Indonesian politician (born 1958)

Amat Antono (born 5 October 1958) is an Indonesian politician who served as the regent of Pekalongan Regency, Central Java for two terms, 2001–2006 and 2011–2016. Initially elected as regent of his home regency through a legislative vote, he lost in its first direct election to his deputy Siti Qomariyah before defeating her in 2011.

==Background==
Amat Antono was born in Tegaldowo village, Tirto subdistrict, Pekalongan Regency on 5 October 1958. He graduated from Diponegoro University with a bachelor's degree in 1984, and later a master's degree in 2006. His wife Arini Harimurti was elected as vice regent in the 2016 local election. The couple has two children.

==Career==
Before entering politics, Antono was a bureaucrat, working in the transmigration body at West Kalimantan's Sambas Regency. In 2001, he ran as a regent for his home regency with local academician Siti Qomariyah as his running mate, and the pair was voted 27-18 into office following a heated two-stage vote at the regency's legislative council. In 2006, he ran for reelection against Qomariyah in Pekalongan's first direct regency election. Although he received the support of a coalition of 15 political parties including his party PDI-P, he would lose to Qomariyah, winning 207,705 votes to Qomariyah's 227,137.

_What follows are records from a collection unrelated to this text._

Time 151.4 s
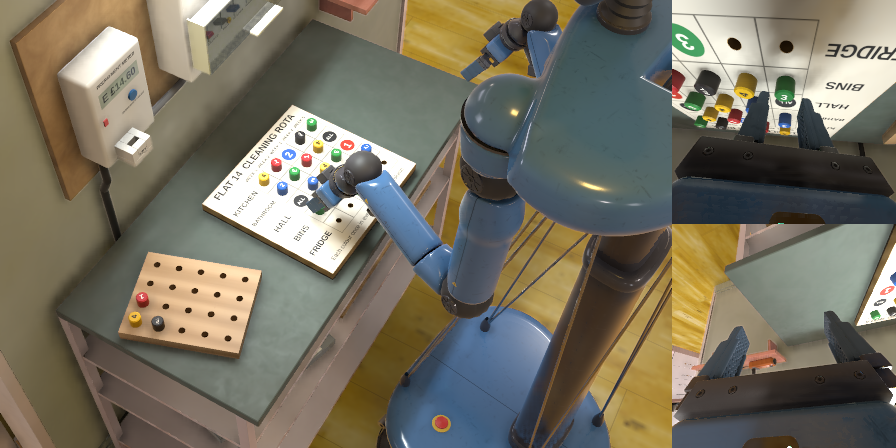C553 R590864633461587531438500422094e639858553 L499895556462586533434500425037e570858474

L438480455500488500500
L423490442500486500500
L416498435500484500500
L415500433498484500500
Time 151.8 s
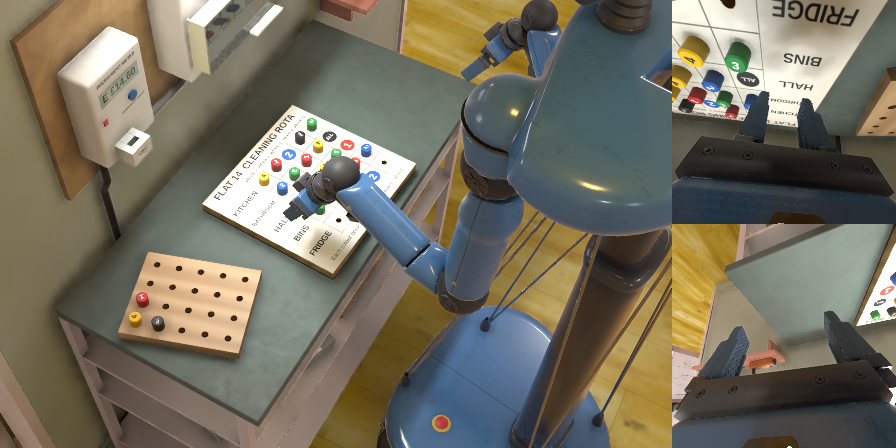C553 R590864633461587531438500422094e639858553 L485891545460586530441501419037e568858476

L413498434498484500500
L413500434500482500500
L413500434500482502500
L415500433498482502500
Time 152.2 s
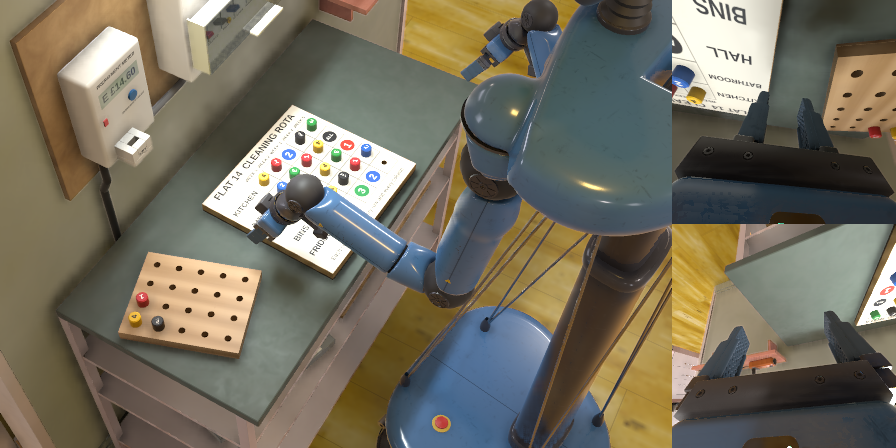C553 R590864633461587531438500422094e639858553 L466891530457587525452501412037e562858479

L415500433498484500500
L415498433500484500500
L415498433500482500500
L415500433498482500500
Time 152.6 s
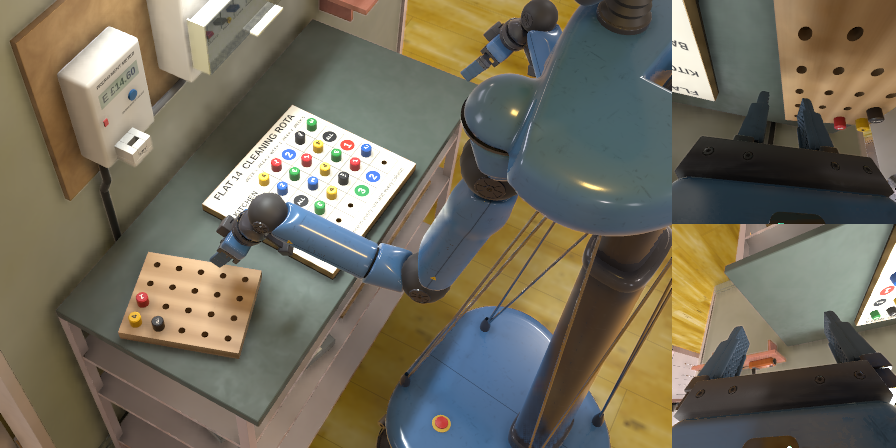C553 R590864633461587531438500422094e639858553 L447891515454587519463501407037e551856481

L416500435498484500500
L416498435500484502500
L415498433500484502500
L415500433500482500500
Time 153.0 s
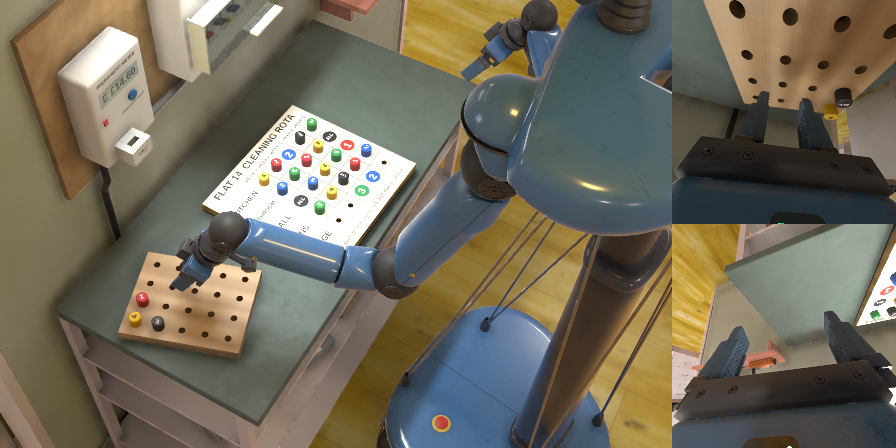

Between his terms, he served in several offices, including head of an inter-regency coordination body, briefly as the acting regent of Tegal Regency, and as a special staff to the governor. He ran once more in 2011 and this time won 254,762 votes (54.75%), defeating Qomariyah following a campaign which strongly focused on infrastructure development programs.

During his second term, he released a legislation prohibiting the hunting of snakes. His second term expired on 27 June 2016, as he could not run for reelection due to term limits.

In the 2019 legislative election, Antono ran as a NasDem Party candidate for the People's Representative Council from Central Java's 10th electoral district.